I am not sure my head is wrapping around this just yet but it has been 3 months since I have had an episode. I only had one attempt after Christmas and maybe a handle full of times feeling nauseated. I genuinely haven’t felt this normal is a long time. I think the last span of time that I had a break, it may have lasted a month. This time though, it has me feeling like a new person and planning for the future of this year. I am excited y’all.
Yet I hate to say at the same time, we have got to keep working on the mental health side of it all. I started noticing that I have been having struggles that I have always said “oh its because of cyclical vomiting” and now I am realizing that it may not be that at all. It turns out when you have 3 months of no issues, you uncover a lot of what isn’t actually related to your chronic illness. So it turns out I still love to pass out randomly and have tremor/spasms randomly.

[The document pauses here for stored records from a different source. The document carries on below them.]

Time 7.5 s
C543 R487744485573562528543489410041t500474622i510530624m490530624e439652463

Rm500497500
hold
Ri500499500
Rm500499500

Both of these issues we have already brought up to my PCP that I am struggling with and she has it on record but we all truly thought the passing out was cyclical vomiting related. The tremors/spasms we thought were lack of magnesium in my diet. So I upped that right away and I even researched the best types to use. Ive been taking it daily and still it hasn’t stopped the tremors. So seeing as we have actually tried to heal these issues and have had no luck, we are going to go back to the PCP to see what she thinks.
One thing we don’t talk much about is the fact that I struggled a lot when trying to bring Bentley into this world. It got to the point where my lungs filled up with fluid and started to take a toll on my heart. Well to be honest with that traumatic event and the passing of my father shortly after, we didn’t focus on my health. It looks like that may be coming back to bite me in the butt. Jeremy and I have a feeling that these issues may be related to my heart but we wont fully know until the middle of March. We have been doing a lot of research and have found a diagnosis we think will end up being what the doctors find but in the mean time, we are gathering all the information we can. I essentially want to be able to go into the appointment and say “these people on my medical team say it has nothing to do with their field of expertise.” This way we can take out a lot of the guess work and narrow down the possibilities beforehand. Also then I may not have to go for too many tests. That would be nice too!
I will say I am a tad bit nervous that this may take a decent chunk of time to diagnose. I know thats normal but I am genuinely afraid I will spend all of this time doing tests to only hear someone say “its in your head.” Or “I can’t figure out what’s wrong.” The typical blown off response. So while I am downright excited for this 3 month break of my chronic illness, I am learning that I have more issues ahead of me.
I am not sure you realize how much mental strength you need until you get diagnosed with an incurable disorder. Then have it flare up all the time. You’ll learn real fast how much your body can’t handle it all some days. So we are going to continue to enjoy the break that I have but I am also going to start doing what makes me happy. It’s time to keep those mental games charged and ready for the next fight. Who knows, maybe the next fight will just be going to the doctors! I would gladly take that!